Andrew Whitehouse: ‘SLI’ provides neat criteria for researchers but label hides behavioural & aetiological heterogeneity

Dockrell/Lindsay Educational perspective re SLI is missing yet day-to-day support of learning/development provided by teachers. in England ‘speech, language & communication needs’ (SLCN) indicates primary need is with language & communication

Grist & Hartshorne: Children & young people we work with rarely describe selves as having SLI or SLCN

Norbury @lilaccourt Relaxing diag criteria will increase demand for services.SALTs shld focus on severe & persistent impairmts

Parsons et al @wordaware Shockwaves through SALT profession if nonverbal IQ criteria and delay/disorder distinction removed .Use of marketing approaches to development of a new term, including consultation with parents & young people.

Wright: legal perspective Much time spent in tribunal appeals arguing re labels: eg is it delay or disorder, is it specific?

Questions for debate

On Tuesday we had a live twitter chat with four question topics, and later in the week, I added further numbered question. Here is the total list – we'd love to hear your thoughts on any or all of these:

Q1 What is your view on use of the diagnostic label SLI? Does it reflect a medical model and is this appropriate.

Q2 is What are appropriate criteria for identifying children's language problems

Q3; Should IQ, ASD features, hearing loss determine whether language-impaired children can access services?

Q4 What terminology is most appropriate for children who have unexplained language problems?

Q5 ICD11 will use'Developmental Language Disorder' and DSM5 uses 'Language Disorder'. What do people think of these terms?

Q6 In research SLI still widely used but without requiring IQ discrepancy. Should we retain SLI but with this broader meaning, or is it just confusing?

Q7 In UK education, Speech, Language and Communication Needs (SLCN) is popular term. Is it used outside UK? Is it useful?

Q8 In UK clinical practice, distinction between language 'delay' & 'disorder' is used, but it has no research support.  Where does delay/disorder distinction come from? How defined?

Q9 Is there any support for a return to the more medical term 'developmental dysphasia'?

Q10. Reilly et al and several commentators suggest we drop 'Specific' and use the term 'Language Impairment' instead .What wld be advantages (e.g. avoids unfair exclusion) and disadvantages (e.g. too broad)?

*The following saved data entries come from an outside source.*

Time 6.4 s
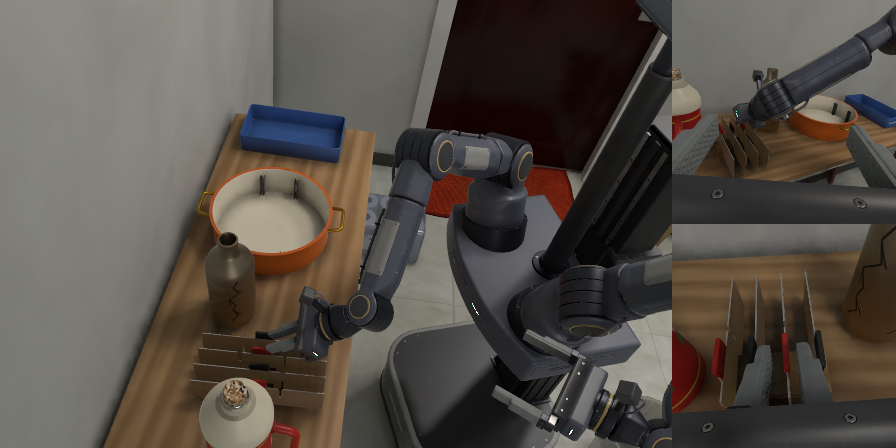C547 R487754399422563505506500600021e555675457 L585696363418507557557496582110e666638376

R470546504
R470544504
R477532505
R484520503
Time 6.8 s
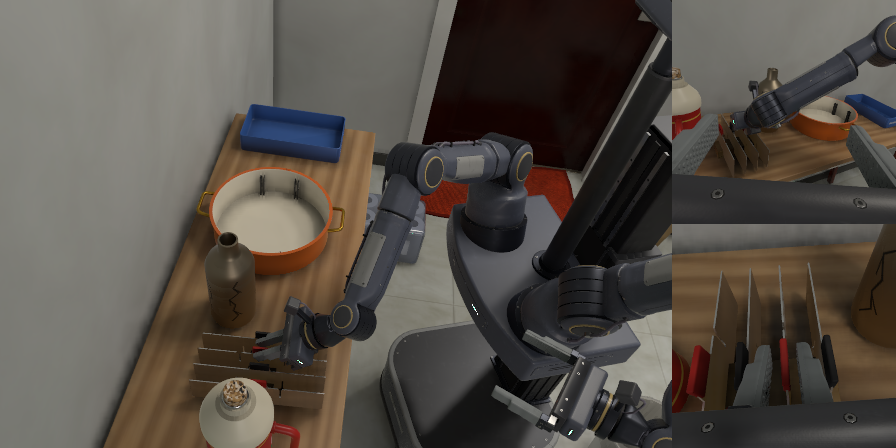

Q11 What do people think of terms 'Language Learning Impairment' or 'Primary language impairment'? '

Q12 Do diagnostic labels actually help children and families?

Q13 Shld terminology/diagnostic criteria be responsibility of speechies, or shld other professions & families have a say? Assumptions/practices seem v. different in education/medicine/psychology vs speech-language therapy/pathology

Q14 In yr area, who does intervention with kids whose language problems are associated with autism?

Q15 Some  people take pride in identifying themselves as dyslexic. Does this ever happen for kids with language problems? If not, why not?

Q16 Has anyone encountered situation where child not offered intervention bcs language problems attributed to social deprivation?

Q17 Insurance considerations seldom important in UK, but affect label use elsewhere. Do US insurers just require DSM?